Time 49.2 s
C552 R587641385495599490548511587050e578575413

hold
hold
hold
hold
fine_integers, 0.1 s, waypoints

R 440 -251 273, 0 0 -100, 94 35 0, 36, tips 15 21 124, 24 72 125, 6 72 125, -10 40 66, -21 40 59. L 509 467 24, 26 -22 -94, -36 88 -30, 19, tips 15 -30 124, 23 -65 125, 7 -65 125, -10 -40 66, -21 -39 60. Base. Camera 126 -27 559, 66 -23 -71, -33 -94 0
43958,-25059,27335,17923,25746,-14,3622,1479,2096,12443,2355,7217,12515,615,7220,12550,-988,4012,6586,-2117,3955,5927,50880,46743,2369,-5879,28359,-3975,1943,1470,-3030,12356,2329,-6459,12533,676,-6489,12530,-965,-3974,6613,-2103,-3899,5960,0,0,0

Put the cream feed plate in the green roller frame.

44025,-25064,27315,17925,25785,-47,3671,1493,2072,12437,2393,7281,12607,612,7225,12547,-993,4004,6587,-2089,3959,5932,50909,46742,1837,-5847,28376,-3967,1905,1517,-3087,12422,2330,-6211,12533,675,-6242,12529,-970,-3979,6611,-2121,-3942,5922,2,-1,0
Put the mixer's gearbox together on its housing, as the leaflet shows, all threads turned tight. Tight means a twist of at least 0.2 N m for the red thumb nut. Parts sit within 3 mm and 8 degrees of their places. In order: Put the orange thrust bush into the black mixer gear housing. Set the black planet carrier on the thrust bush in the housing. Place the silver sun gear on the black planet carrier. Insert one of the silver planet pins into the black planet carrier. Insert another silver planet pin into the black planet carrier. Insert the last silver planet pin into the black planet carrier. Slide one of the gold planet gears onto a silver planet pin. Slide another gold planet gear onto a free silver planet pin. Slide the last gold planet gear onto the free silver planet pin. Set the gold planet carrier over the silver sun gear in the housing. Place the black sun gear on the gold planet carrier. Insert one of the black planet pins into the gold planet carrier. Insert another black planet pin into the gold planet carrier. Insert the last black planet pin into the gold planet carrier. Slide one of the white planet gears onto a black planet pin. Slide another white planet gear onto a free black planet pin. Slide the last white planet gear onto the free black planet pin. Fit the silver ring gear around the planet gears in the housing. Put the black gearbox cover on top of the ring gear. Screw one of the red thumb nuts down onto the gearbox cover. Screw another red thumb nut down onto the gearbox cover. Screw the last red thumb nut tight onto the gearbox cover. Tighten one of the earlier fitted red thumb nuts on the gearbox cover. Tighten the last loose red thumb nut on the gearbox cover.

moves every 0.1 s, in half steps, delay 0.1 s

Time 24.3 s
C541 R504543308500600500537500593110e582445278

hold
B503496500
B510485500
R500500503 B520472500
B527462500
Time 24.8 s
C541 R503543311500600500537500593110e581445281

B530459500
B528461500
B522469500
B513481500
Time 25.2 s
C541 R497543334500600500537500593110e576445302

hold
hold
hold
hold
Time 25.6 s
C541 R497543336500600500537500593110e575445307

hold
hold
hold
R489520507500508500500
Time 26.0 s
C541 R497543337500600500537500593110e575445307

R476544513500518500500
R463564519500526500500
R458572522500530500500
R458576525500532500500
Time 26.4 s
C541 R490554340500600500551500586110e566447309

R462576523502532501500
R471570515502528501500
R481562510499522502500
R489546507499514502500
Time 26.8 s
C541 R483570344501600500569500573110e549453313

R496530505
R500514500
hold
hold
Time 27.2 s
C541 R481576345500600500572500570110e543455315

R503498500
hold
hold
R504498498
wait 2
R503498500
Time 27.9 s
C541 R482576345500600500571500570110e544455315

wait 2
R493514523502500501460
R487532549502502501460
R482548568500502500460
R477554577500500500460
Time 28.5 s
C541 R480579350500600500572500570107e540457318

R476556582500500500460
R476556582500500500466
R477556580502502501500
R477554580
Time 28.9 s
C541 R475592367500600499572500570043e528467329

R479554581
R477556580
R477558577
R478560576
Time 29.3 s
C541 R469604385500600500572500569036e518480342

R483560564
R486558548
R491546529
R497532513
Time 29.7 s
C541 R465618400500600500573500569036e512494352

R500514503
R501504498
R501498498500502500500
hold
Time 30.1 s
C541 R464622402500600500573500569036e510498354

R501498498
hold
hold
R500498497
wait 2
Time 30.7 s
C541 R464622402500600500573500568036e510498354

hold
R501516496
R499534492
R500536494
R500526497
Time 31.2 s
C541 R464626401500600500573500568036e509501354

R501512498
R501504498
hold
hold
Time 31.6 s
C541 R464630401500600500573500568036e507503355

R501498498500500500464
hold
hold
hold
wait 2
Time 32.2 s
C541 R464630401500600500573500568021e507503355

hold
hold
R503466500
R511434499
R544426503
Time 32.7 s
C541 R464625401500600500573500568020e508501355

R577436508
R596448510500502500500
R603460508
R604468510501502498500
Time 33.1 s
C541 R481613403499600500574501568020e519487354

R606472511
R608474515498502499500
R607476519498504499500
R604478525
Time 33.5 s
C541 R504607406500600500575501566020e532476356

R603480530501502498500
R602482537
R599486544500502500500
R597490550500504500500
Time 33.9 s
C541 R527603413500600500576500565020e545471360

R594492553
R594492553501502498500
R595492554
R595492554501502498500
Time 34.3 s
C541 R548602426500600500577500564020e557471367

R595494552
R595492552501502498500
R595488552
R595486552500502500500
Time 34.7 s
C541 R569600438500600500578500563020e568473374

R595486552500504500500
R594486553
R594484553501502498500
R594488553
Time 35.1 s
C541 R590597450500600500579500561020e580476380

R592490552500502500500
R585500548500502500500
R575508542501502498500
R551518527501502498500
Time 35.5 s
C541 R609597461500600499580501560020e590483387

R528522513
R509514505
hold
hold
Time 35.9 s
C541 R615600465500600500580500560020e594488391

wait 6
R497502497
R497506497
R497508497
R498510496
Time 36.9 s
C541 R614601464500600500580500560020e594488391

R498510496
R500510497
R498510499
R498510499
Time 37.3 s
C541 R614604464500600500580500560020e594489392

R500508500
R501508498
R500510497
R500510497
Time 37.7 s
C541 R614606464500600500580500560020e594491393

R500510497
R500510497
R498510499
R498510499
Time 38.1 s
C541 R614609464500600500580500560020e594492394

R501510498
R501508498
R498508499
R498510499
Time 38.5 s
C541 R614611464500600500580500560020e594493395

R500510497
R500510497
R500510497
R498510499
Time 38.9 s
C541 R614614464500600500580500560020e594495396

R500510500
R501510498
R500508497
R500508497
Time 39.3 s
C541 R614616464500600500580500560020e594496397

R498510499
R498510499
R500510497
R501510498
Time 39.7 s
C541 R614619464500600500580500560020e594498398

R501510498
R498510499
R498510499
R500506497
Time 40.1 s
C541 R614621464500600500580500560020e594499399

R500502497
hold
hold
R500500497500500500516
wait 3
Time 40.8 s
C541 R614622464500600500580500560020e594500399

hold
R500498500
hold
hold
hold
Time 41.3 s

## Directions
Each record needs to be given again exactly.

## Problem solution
Time 49.2 s
C552 R587641385495599490548511587050e578575413

hold
hold
hold
hold
fine_integers, 0.1 s, waypoints

R 440 -251 273, 0 0 -100, 94 35 0, 36, tips 15 21 124, 24 72 125, 6 72 125, -10 40 66, -21 40 59. L 509 467 24, 26 -22 -94, -36 88 -30, 19, tips 15 -30 124, 23 -65 125, 7 -65 125, -10 -40 66, -21 -39 60. Base. Camera 126 -27 559, 66 -23 -71, -33 -94 0
43958,-25059,27335,17923,25746,-14,3622,1479,2096,12443,2355,7217,12515,615,7220,12550,-988,4012,6586,-2117,3955,5927,50880,46743,2369,-5879,28359,-3975,1943,1470,-3030,12356,2329,-6459,12533,676,-6489,12530,-965,-3974,6613,-2103,-3899,5960,0,0,0

Put the cream feed plate in the green roller frame.

44025,-25064,27315,17925,25785,-47,3671,1493,2072,12437,2393,7281,12607,612,7225,12547,-993,4004,6587,-2089,3959,5932,50909,46742,1837,-5847,28376,-3967,1905,1517,-3087,12422,2330,-6211,12533,675,-6242,12529,-970,-3979,6611,-2121,-3942,5922,2,-1,0
Put the mixer's gearbox together on its housing, as the leaflet shows, all threads turned tight. Tight means a twist of at least 0.2 N m for the red thumb nut. Parts sit within 3 mm and 8 degrees of their places. In order: Put the orange thrust bush into the black mixer gear housing. Set the black planet carrier on the thrust bush in the housing. Place the silver sun gear on the black planet carrier. Insert one of the silver planet pins into the black planet carrier. Insert another silver planet pin into the black planet carrier. Insert the last silver planet pin into the black planet carrier. Slide one of the gold planet gears onto a silver planet pin. Slide another gold planet gear onto a free silver planet pin. Slide the last gold planet gear onto the free silver planet pin. Set the gold planet carrier over the silver sun gear in the housing. Place the black sun gear on the gold planet carrier. Insert one of the black planet pins into the gold planet carrier. Insert another black planet pin into the gold planet carrier. Insert the last black planet pin into the gold planet carrier. Slide one of the white planet gears onto a black planet pin. Slide another white planet gear onto a free black planet pin. Slide the last white planet gear onto the free black planet pin. Fit the silver ring gear around the planet gears in the housing. Put the black gearbox cover on top of the ring gear. Screw one of the red thumb nuts down onto the gearbox cover. Screw another red thumb nut down onto the gearbox cover. Screw the last red thumb nut tight onto the gearbox cover. Tighten one of the earlier fitted red thumb nuts on the gearbox cover. Tighten the last loose red thumb nut on the gearbox cover.

moves every 0.1 s, in half steps, delay 0.1 s

Time 24.3 s
C541 R504543308500600500537500593110e582445278

hold
B503496500
B510485500
R500500503 B520472500
B527462500
Time 24.8 s
C541 R503543311500600500537500593110e581445281

B530459500
B528461500
B522469500
B513481500
Time 25.2 s
C541 R497543334500600500537500593110e576445302

hold
hold
hold
hold
Time 25.6 s
C541 R497543336500600500537500593110e575445307

hold
hold
hold
R489520507500508500500
Time 26.0 s
C541 R497543337500600500537500593110e575445307

R476544513500518500500
R463564519500526500500
R458572522500530500500
R458576525500532500500
Time 26.4 s
C541 R490554340500600500551500586110e566447309

R462576523502532501500
R471570515502528501500
R481562510499522502500
R489546507499514502500
Time 26.8 s
C541 R483570344501600500569500573110e549453313

R496530505
R500514500
hold
hold
Time 27.2 s
C541 R481576345500600500572500570110e543455315

R503498500
hold
hold
R504498498
wait 2
R503498500
Time 27.9 s
C541 R482576345500600500571500570110e544455315

wait 2
R493514523502500501460
R487532549502502501460
R482548568500502500460
R477554577500500500460
Time 28.5 s
C541 R480579350500600500572500570107e540457318

R476556582500500500460
R476556582500500500466
R477556580502502501500
R477554580
Time 28.9 s
C541 R475592367500600499572500570043e528467329

R479554581
R477556580
R477558577
R478560576
Time 29.3 s
C541 R469604385500600500572500569036e518480342

R483560564
R486558548
R491546529
R497532513
Time 29.7 s
C541 R465618400500600500573500569036e512494352

R500514503
R501504498
R501498498500502500500
hold
Time 30.1 s
C541 R464622402500600500573500569036e510498354

R501498498
hold
hold
R500498497
wait 2
Time 30.7 s
C541 R464622402500600500573500568036e510498354

hold
R501516496
R499534492
R500536494
R500526497
Time 31.2 s
C541 R464626401500600500573500568036e509501354

R501512498
R501504498
hold
hold
Time 31.6 s
C541 R464630401500600500573500568036e507503355

R501498498500500500464
hold
hold
hold
wait 2
Time 32.2 s
C541 R464630401500600500573500568021e507503355

hold
hold
R503466500
R511434499
R544426503
Time 32.7 s
C541 R464625401500600500573500568020e508501355

R577436508
R596448510500502500500
R603460508
R604468510501502498500
Time 33.1 s
C541 R481613403499600500574501568020e519487354

R606472511
R608474515498502499500
R607476519498504499500
R604478525
Time 33.5 s
C541 R504607406500600500575501566020e532476356

R603480530501502498500
R602482537
R599486544500502500500
R597490550500504500500
Time 33.9 s
C541 R527603413500600500576500565020e545471360

R594492553
R594492553501502498500
R595492554
R595492554501502498500
Time 34.3 s
C541 R548602426500600500577500564020e557471367

R595494552
R595492552501502498500
R595488552
R595486552500502500500
Time 34.7 s
C541 R569600438500600500578500563020e568473374

R595486552500504500500
R594486553
R594484553501502498500
R594488553
Time 35.1 s
C541 R590597450500600500579500561020e580476380

R592490552500502500500
R585500548500502500500
R575508542501502498500
R551518527501502498500
Time 35.5 s
C541 R609597461500600499580501560020e590483387

R528522513
R509514505
hold
hold
Time 35.9 s
C541 R615600465500600500580500560020e594488391

wait 6
R497502497
R497506497
R497508497
R498510496
Time 36.9 s
C541 R614601464500600500580500560020e594488391

R498510496
R500510497
R498510499
R498510499
Time 37.3 s
C541 R614604464500600500580500560020e594489392

R500508500
R501508498
R500510497
R500510497
Time 37.7 s
C541 R614606464500600500580500560020e594491393

R500510497
R500510497
R498510499
R498510499
Time 38.1 s
C541 R614609464500600500580500560020e594492394

R501510498
R501508498
R498508499
R498510499
Time 38.5 s
C541 R614611464500600500580500560020e594493395

R500510497
R500510497
R500510497
R498510499
Time 38.9 s
C541 R614614464500600500580500560020e594495396

R500510500
R501510498
R500508497
R500508497
Time 39.3 s
C541 R614616464500600500580500560020e594496397

R498510499
R498510499
R500510497
R501510498
Time 39.7 s
C541 R614619464500600500580500560020e594498398

R501510498
R498510499
R498510499
R500506497
Time 40.1 s
C541 R614621464500600500580500560020e594499399

R500502497
hold
hold
R500500497500500500516
wait 3
Time 40.8 s
C541 R614622464500600500580500560020e594500399

hold
R500498500
hold
hold
hold
Time 41.3 s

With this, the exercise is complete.